Mentors should prioritize addressing topics of collective interest and be attentive to balancing time spent addressing unique concerns. Those who got the most out of the program also seemed, among other things, to have shared expectations about the function and format of the group. Group dynamics could become stilted if responsibilities for discussion leadership were unclear. We recommend clarifying expectations and roles in an early meeting including basics like how frequently the group will meet and for how long.

Group members should collectively determine concerns and interests while leaving space for unstructured discussion. We recommend creating a minimalist agenda prior to each meeting. Participants often expressed that they enjoyed the social support and connection generated by ad-hoc free-flowing discussions, but many mentees reported finding additional value addressing specific issues and challenges. Among many other things, mentees valued working on skills training, receiving feedback on writing and research, career development, reviewing job application materials, and receiving practical advice for navigating academia.

A lack of understanding about the time commitments of the program frustrated some mentors and mentees alike. We recommend building a structure to allow participants to opt out of groups or for organizers to anticipate potentially forming new ones if groups go dormant.

Advice: From Mentors to Mentors and From Mentees to Mentees

Our mentor surprised us with her thanks, and she wasn’t the only mentor to enjoy the experience. “I truly enjoyed the chance to get to know two incredibly bright scholars,” said one mentor. “I enjoy mentoring,” another mentor told us, “because I know that I’ve appreciated mentoring that I’ve received.” One other mentor urged established scholars to participate “even if they are unsure about what they have to offer,” finding that there were “many ways to be useful as a mentor and to use your experiences to support our junior colleagues.”

Mentors wanted potential-mentors to consider the importance of mentoring for the subfield’s reproduction. “I volunteered to participate,” one told us, “because sustaining cultural sociology is a decades-long project for me.” Another told us, “Mentorship from others who have ‘made it’ is essential for the future of our subdiscipline.” Another suggested, “Given how few ‘culture’ jobs there are out there, it is essential to find ways to guide cultural sociologists toward successful career paths and help those with jobs keep them.” 

One mentee wanted potential-mentees to know one thing, “There is no reason not to sign up for this!” Another shares that “It was absolutely worth my time,” while adding, “It deeply enriched my sense of what cultural sociology looks like, how to find my place in it, and how to improve my writing to make it more legible to this subfield.”

Messages of Thanks for the Organizers 

The reflections of mentees and mentors who participated in the 2020 Culture Section Mentorship Program demonstrate at least three non-exclusive benefits of this program: (1) It offers junior scholars useful advice and support; (2) It animates our subdiscipline and contributes to its cohesiveness; (3) It enables connection in hard times, offering respite from isolation and a chance to build meaningful, generative, relationships. 

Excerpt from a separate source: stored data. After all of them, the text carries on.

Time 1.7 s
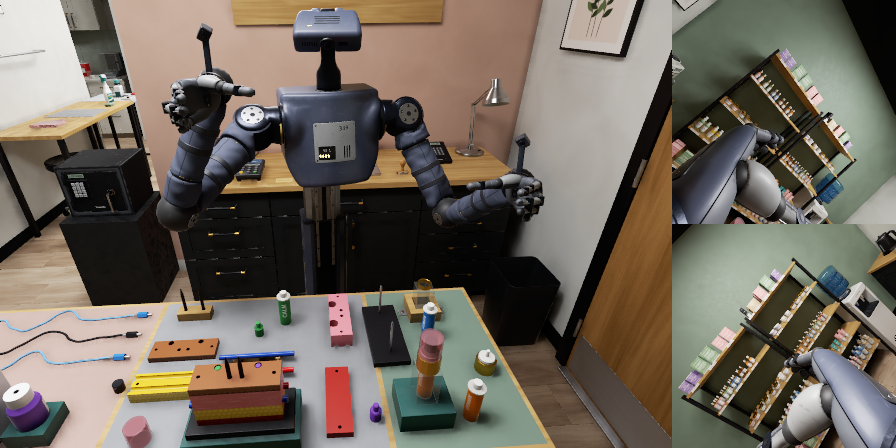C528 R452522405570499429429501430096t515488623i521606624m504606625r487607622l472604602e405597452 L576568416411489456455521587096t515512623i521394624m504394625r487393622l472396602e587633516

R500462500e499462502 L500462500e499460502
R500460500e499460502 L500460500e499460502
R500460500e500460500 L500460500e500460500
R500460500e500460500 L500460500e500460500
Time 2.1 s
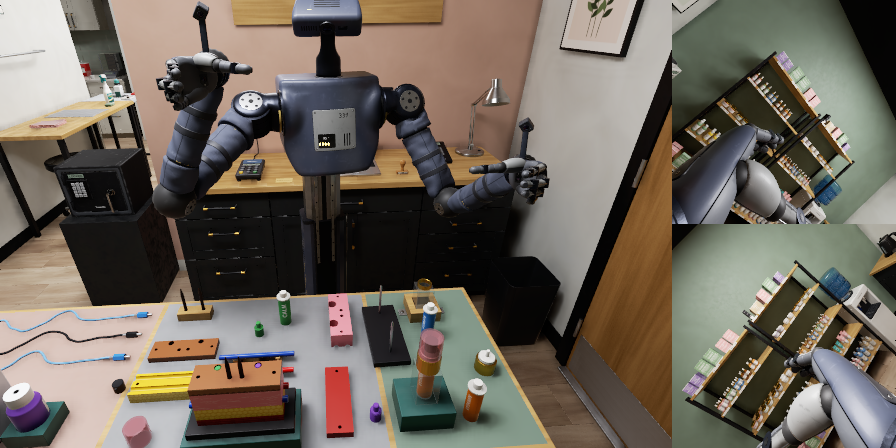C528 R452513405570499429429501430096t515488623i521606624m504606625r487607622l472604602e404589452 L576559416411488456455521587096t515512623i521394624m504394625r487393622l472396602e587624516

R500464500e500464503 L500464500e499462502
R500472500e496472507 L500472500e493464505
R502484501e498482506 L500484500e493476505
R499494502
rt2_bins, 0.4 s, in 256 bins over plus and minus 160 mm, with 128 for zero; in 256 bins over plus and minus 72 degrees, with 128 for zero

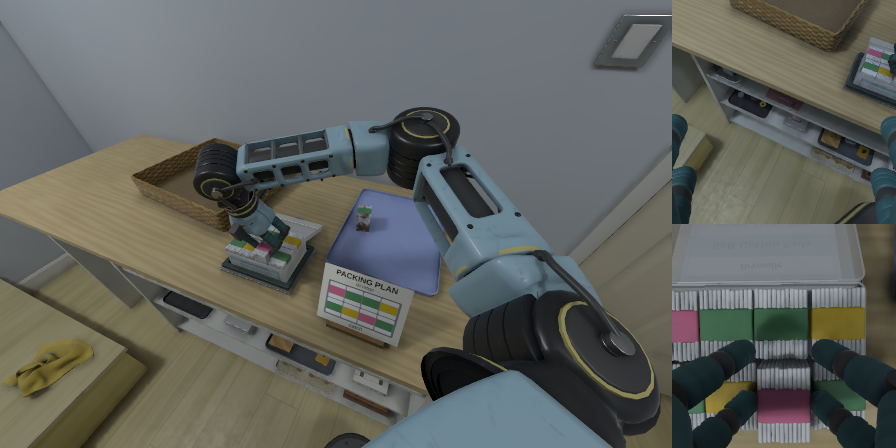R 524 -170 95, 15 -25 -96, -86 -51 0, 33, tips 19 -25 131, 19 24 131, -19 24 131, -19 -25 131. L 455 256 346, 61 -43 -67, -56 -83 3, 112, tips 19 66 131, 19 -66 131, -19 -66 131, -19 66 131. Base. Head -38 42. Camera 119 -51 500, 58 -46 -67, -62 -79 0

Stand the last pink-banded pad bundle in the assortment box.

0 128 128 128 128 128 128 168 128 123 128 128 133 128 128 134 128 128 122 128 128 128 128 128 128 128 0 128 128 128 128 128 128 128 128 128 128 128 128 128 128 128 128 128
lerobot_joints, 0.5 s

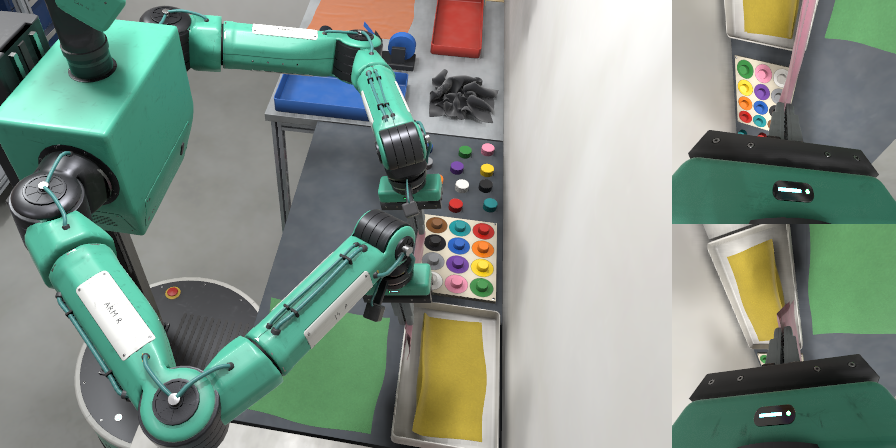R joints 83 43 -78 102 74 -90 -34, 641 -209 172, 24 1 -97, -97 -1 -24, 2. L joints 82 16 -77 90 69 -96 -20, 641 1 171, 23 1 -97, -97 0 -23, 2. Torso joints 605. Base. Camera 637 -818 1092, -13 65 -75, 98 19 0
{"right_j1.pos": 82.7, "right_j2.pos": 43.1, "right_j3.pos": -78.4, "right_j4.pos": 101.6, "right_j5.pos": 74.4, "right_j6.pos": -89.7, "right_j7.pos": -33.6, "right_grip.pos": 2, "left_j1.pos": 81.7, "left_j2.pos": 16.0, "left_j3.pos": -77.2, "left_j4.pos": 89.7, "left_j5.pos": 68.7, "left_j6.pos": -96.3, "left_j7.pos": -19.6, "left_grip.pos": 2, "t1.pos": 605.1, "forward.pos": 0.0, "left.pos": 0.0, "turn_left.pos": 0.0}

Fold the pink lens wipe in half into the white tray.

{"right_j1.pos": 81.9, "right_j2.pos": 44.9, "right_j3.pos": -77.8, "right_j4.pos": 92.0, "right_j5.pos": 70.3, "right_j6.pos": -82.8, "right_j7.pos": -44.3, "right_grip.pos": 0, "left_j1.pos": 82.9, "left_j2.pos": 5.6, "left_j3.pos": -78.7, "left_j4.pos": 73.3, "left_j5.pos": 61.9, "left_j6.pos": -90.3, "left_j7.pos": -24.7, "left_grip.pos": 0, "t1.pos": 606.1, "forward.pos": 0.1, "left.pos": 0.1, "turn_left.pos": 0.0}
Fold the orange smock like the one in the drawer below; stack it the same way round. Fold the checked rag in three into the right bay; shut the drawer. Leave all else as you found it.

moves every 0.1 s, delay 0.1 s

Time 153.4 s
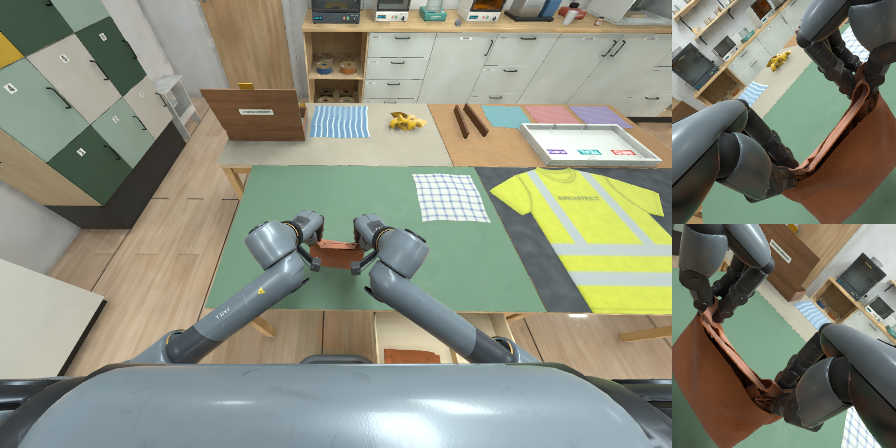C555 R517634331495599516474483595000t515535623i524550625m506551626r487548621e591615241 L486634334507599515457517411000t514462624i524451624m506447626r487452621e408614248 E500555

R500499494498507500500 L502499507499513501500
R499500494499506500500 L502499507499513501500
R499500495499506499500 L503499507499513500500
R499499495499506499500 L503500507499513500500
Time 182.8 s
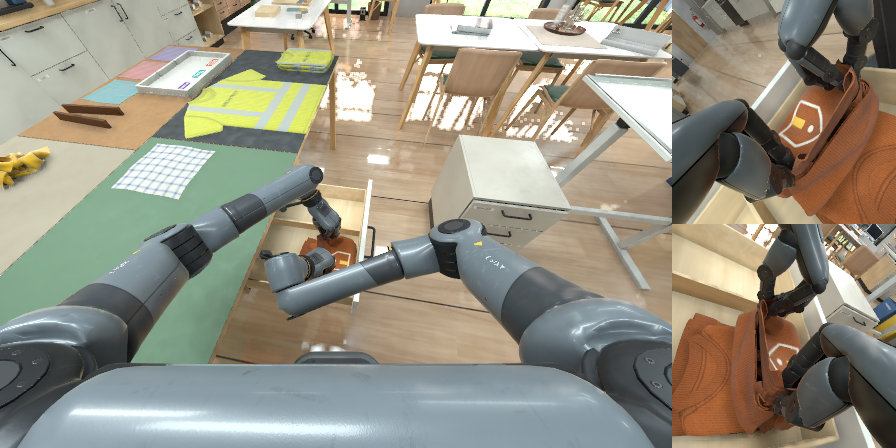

Along with these benefits, we heard a resounding thank you for the organizers.  A mentee added, “Although my group had differing substantive interests, identities, and backgrounds, the pairing was quite perfect.”A mentor tells organizers, “Thanks for organizing this and for the chance to participate. It was really enjoyable and worthwhile for me,” while one simply wrote “ENCOURAGEMENT”. Another mentor adds, “I appreciate all the work that went into matching us because it was a great fit.” 

In all, the program was a success, and participants seemed to benefit greatly. We hope to see the program grow in the years to come. Thanks to the organizers and participants!